Trading on the day-ahead electricity markets requires accurate information about the realization of electricity prices and the uncertainty attached to the predictions. Deriving accurate forecasting models presents a difficult task due to the day-ahead price's non-stationarity resulting from changing market conditions, e.g., due to changes resulting from the energy crisis in 2021. We present a probabilistic forecasting approach for day-ahead electricity prices using the fully data-driven deep generative model called normalizing flow. Our modeling approach generates full-day scenarios of day-ahead electricity prices based on conditional features such as residual load forecasts. Furthermore, we propose extended feature sets of prior realizations and a periodic retraining scheme that allows the normalizing flow to adapt to the changing conditions of modern electricity markets. Our results highlight that the normalizing flow generates high-quality scenarios that reproduce the true price distribution and yield accurate forecasts. Additionally, our analysis highlights how our improvements towards adaptations in changing regimes allow the normalizing flow to adapt to changing market conditions and enable continued sampling of high-quality day-ahead price scenarios.
Paper Structure (17 sections, 8 equations, 9 figures, 4 tables)

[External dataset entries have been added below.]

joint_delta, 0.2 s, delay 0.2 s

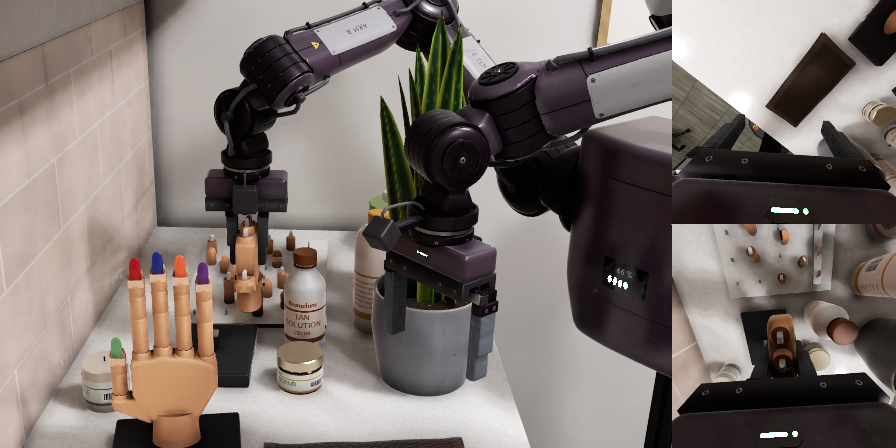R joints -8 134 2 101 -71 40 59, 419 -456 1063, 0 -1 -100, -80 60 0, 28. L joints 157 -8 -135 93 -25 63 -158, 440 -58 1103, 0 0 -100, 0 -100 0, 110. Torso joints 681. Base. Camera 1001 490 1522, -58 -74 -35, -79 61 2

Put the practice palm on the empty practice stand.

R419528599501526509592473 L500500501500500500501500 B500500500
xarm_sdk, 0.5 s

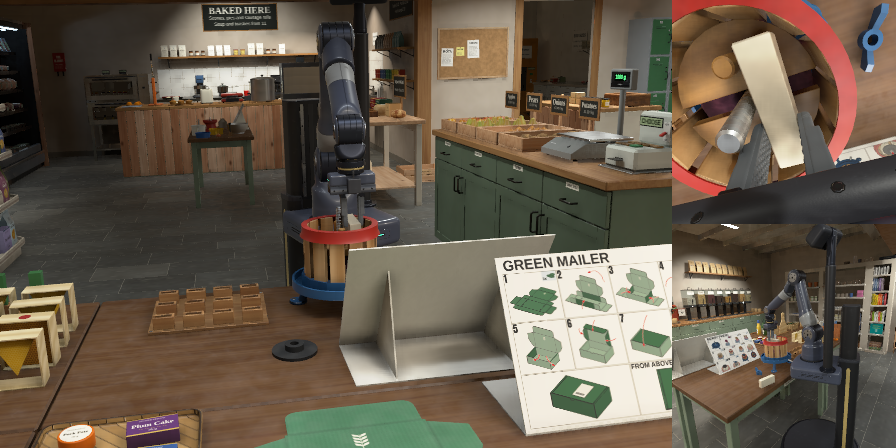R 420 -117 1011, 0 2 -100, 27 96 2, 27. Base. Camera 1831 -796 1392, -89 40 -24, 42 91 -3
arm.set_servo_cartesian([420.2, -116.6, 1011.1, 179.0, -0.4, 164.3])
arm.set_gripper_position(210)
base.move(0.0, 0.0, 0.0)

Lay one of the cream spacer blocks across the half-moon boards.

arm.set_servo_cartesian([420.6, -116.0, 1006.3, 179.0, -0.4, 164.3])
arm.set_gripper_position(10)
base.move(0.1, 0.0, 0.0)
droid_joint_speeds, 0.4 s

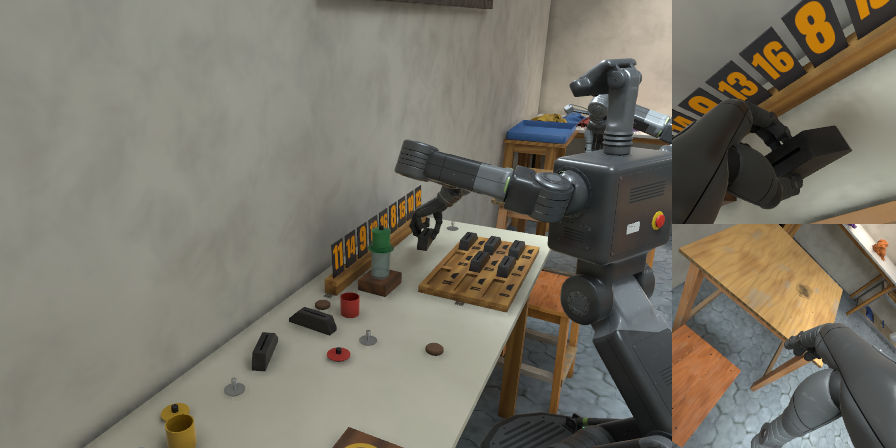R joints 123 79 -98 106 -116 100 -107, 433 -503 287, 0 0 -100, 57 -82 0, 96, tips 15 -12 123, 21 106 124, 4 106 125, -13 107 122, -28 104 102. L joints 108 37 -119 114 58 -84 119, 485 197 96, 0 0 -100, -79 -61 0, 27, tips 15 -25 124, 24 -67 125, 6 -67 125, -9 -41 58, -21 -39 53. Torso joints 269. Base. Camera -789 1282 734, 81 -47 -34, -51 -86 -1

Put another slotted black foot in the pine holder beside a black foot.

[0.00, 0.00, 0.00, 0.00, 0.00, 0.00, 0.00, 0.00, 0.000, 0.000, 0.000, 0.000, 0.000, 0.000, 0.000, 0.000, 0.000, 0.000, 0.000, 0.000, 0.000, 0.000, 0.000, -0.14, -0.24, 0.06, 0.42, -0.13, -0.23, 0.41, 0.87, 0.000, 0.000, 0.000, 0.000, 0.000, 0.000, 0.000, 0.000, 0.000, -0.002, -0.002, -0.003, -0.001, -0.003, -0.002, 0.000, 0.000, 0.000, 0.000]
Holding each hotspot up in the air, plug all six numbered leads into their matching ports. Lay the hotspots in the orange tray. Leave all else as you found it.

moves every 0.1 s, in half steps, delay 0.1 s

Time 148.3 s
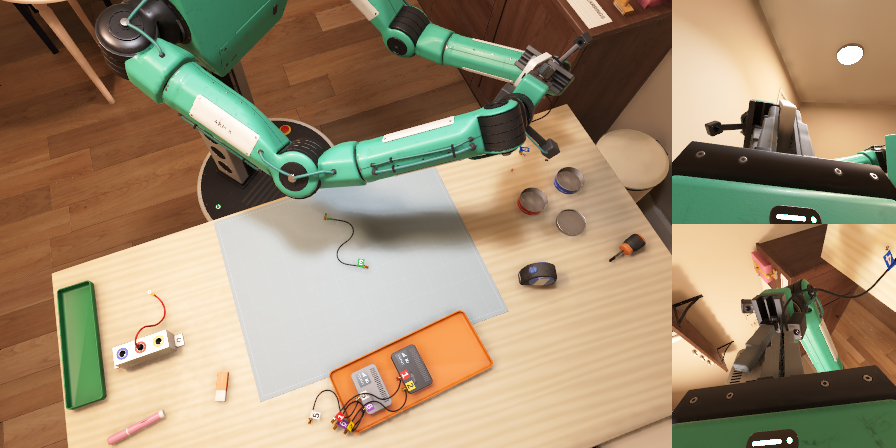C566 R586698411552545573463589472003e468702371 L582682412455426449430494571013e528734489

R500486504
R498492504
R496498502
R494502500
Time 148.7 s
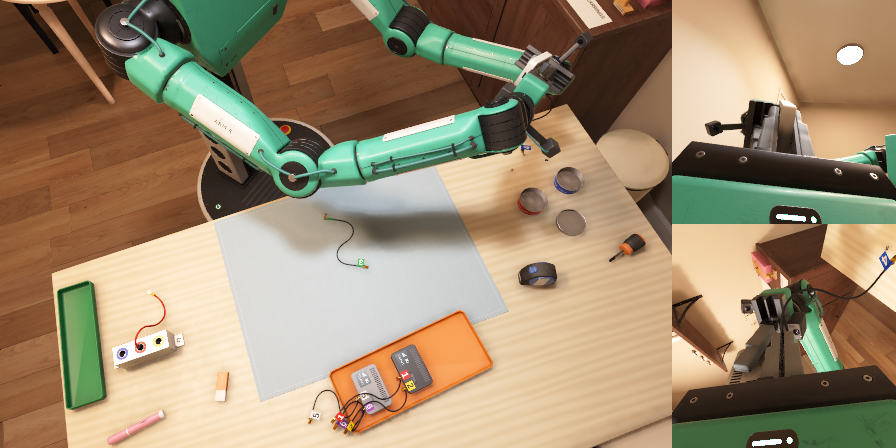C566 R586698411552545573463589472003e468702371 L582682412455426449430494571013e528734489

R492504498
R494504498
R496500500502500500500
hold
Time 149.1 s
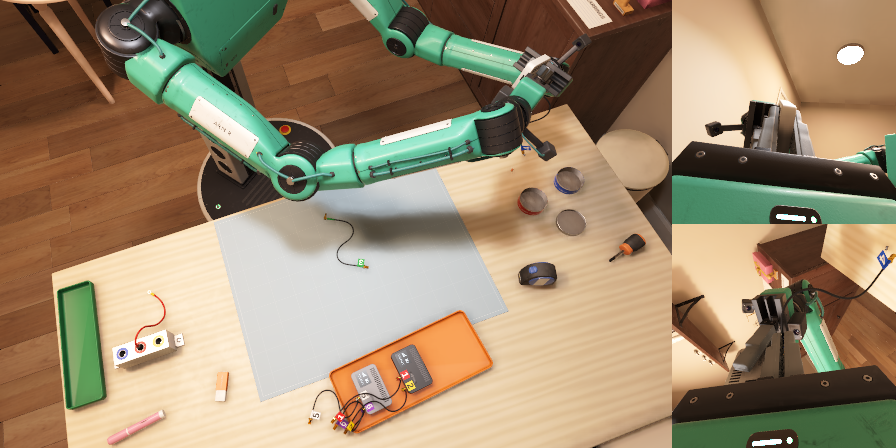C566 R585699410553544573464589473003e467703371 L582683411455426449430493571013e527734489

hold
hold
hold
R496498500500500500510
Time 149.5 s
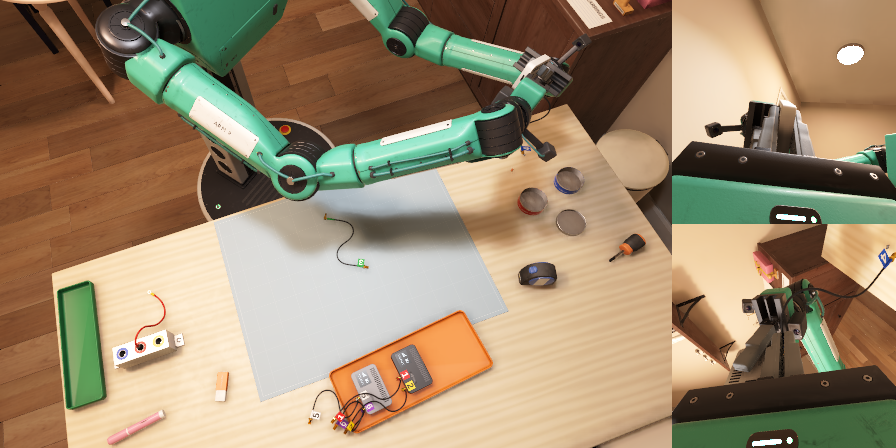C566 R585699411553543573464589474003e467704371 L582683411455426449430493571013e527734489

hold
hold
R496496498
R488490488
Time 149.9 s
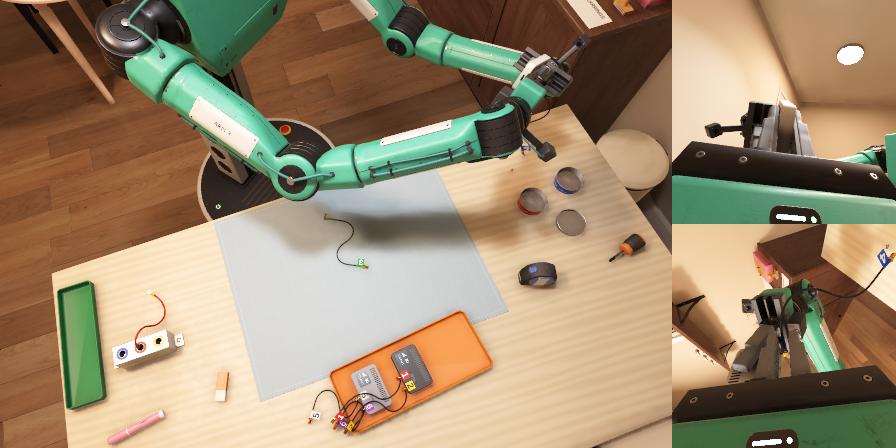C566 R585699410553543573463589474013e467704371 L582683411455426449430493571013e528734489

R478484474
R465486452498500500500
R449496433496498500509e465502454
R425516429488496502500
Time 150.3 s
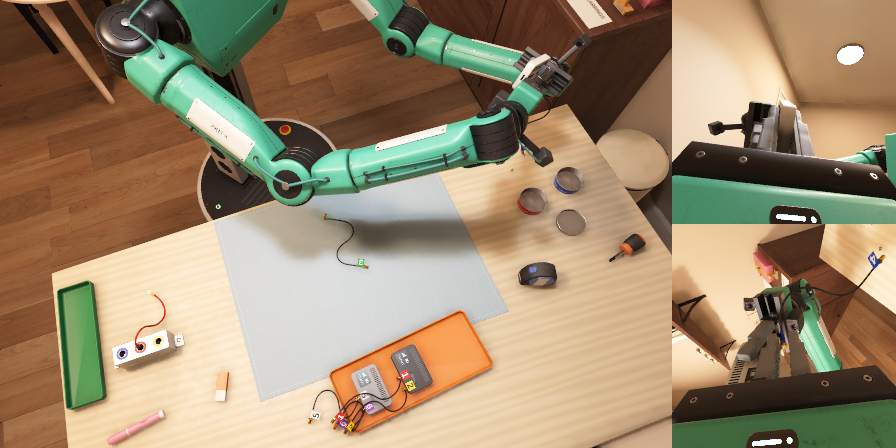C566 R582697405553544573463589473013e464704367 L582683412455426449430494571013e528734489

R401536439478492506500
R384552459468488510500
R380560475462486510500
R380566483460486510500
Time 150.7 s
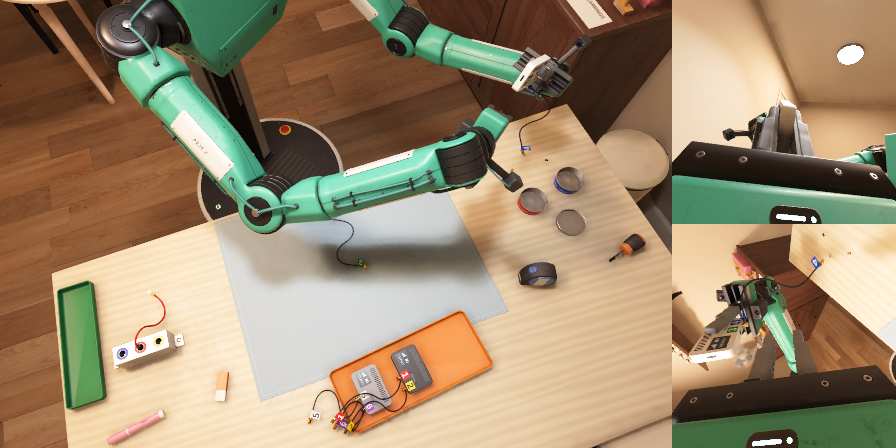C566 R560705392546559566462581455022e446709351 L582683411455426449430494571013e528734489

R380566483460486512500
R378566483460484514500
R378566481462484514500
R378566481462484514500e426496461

This paper contains 17 sections, 8 equations, 9 figures, 4 tables.

Figures (9)

  • Figure 1: Time series of day-ahead mean prices of each day from April 20, 2016 to December 31, 2022. We consider October 1, 2021, as the beginning of the 2021/22 energy crisis (shaded period). Data from EPEX Spot, taken from the ENTSO-E transparency platform european_network_of_transmission_system_operators_for_electricity_entso-e_nodate.
  • Figure 2: Schematic visualization of the conditional normalizing flow model with presentation of one-dimensional probability density functions. The left side represents the known base distribution $p_Z(z)$. The right side represents the conditional non-Gaussian target distribution $p_{X|Y}(x|y)$. The network in the center shows the diffeomorphism in Equation \ref{['eq:3']} between the two distributions, which depends on a conditional input $y$.
  • Figure 3: Example forecasts for May 7, 2017 (top), November 28, 2017 (center) and August 22, 2020 (bottom). The left column shows the solar generation forecast (yellow), wind generation forecast (blue), and load forecast (red) for each day. The right column shows 50 generated scenarios (blue) according to the conditions forecasts and respective price realization (black) for comparison.
  • Figure 4: Histogram of prices of all generated scenarios compared to the histogram of the actual day-ahead price time series ("realizations"). Dotted line is a Gaussian fit onto the realizations histogram. The value $D$ gives the Kullback--Leibler divergence between scenario and realization histogram. Time series ranges from April 20, 2016, to December 31, 2022.
  • Figure 5: Histograms of prices of generated scenarios compared to histograms of the actual day-ahead price time series ("realizations"). The normalizing flow is trained on all available data at the given time. The left side shows histograms for time series before October 1, 2021. The right side shows histograms for time series after October 1, 2021. Note the different scales on the x-axis. Dotted lines present Gaussian fits onto the realizations histograms. The value $D$ gives the Kullback--Leibler divergences between scenario and realization histograms.